I'm a man of few words. Any questions?

2 thoughts on “Arcade Pool… it WORKS!!”

  1. Hi MV, been reading your posts on this, and as an Amiga fanboi they’ve really fascinated me. I too have a huge box of amiga stuff including discs. If I bought one of these, will i be able to read what’s on the discs?

    Can I use the discs in an emulator without creating an image first so it acts like a real amiga floppy drive?

    Hope you continue the series. I’m getting nostalgic for the old days. Everything was definately better then

  2. Hi Kevin, many thanks for your comment! Your first question is a little vague.. “will I be able to read what’s on the discs?” Are you referring to reading what’s on the disk images without loading them into an emulator? If so, the answer is yes, you can! I haven’t talked about this much, so that’ll be an interesting “next part”!
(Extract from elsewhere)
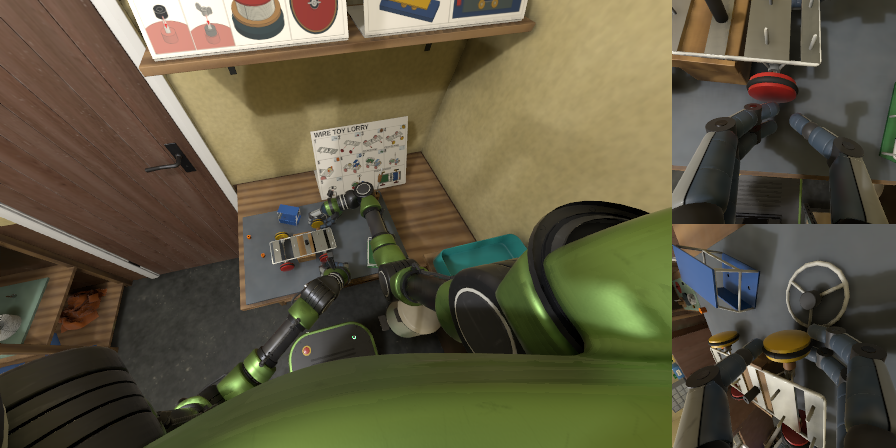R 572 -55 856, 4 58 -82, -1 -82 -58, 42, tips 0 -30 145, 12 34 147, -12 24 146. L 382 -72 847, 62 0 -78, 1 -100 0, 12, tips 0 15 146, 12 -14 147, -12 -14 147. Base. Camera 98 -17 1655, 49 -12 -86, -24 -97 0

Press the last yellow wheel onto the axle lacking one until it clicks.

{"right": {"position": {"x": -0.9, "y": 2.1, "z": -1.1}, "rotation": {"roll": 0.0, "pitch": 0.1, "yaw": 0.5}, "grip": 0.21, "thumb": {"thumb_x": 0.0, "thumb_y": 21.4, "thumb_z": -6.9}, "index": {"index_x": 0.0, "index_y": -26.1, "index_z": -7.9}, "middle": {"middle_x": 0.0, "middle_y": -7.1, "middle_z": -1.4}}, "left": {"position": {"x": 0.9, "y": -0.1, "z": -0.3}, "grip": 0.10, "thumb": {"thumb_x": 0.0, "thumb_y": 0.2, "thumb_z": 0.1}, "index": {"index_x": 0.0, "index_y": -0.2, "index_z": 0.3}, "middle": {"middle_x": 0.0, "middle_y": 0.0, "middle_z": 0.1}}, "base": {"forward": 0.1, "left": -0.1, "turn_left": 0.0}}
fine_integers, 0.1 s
    As for using the disks on an Amiga Emulator… not as far as I know. There were plans for a USB device that could do just that, but I think it’s stalled due to supply issues getting the controller chips, hence the reason I went for the Greaseweazle. I believe it also required a special version of WinUAE. It may be theoretically possible to get the greaseweazle to work with this version, but you have to think of the practicalities of it. The vast majority of Amiga-formatted disks are now pushing 30 years old. Floppy disks were never the most reliable things in the first place, and all of the years of use, followed by many years of storage, will have caused many disks to deteriorate to the point where they’re borderline usable.

    A disk might survive the imaging process a couple of times with it being a sequential read, but might not like the constant head battering that would happen in normal use.

    Also bear in mind that using a disk in an emulator could throw up nasty problems. I don’t think any emulation is 100% accurate, and an emulation anomaly could quite easily corrupt a disk. Virtual disk images can be backed up and restored easily. If physical media gets corrupted directly, it’s curtains.

    Hope this helps, and I’ll get onto browsing the contents of disks without an emulator shortly.